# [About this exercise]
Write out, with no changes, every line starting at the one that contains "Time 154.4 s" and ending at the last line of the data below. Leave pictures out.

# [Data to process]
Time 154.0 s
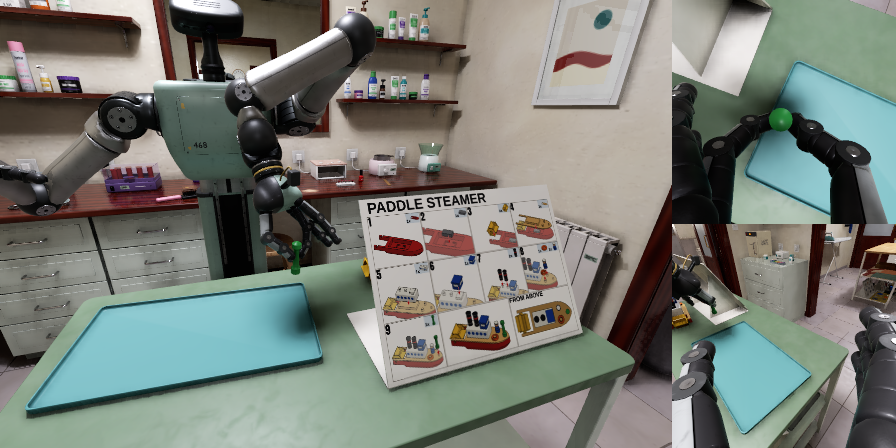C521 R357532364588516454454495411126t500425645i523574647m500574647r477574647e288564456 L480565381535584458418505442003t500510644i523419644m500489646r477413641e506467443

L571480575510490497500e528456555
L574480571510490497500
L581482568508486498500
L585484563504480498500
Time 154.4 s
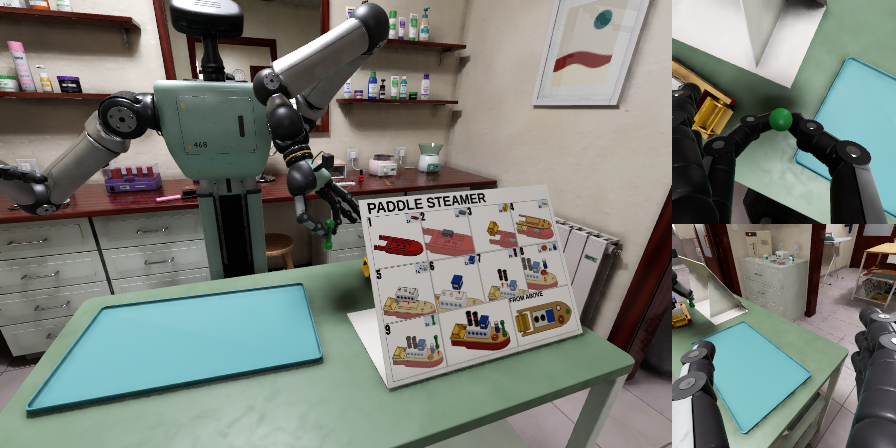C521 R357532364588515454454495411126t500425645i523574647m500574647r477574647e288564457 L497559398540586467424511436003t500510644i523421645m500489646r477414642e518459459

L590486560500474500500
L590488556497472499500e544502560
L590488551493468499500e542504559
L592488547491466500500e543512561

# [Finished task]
Time 154.4 s
C521 R357532364588515454454495411126t500425645i523574647m500574647r477574647e288564457 L497559398540586467424511436003t500510644i523421645m500489646r477414642e518459459

L590486560500474500500
L590488556497472499500e544502560
L590488551493468499500e542504559
L592488547491466500500e543512561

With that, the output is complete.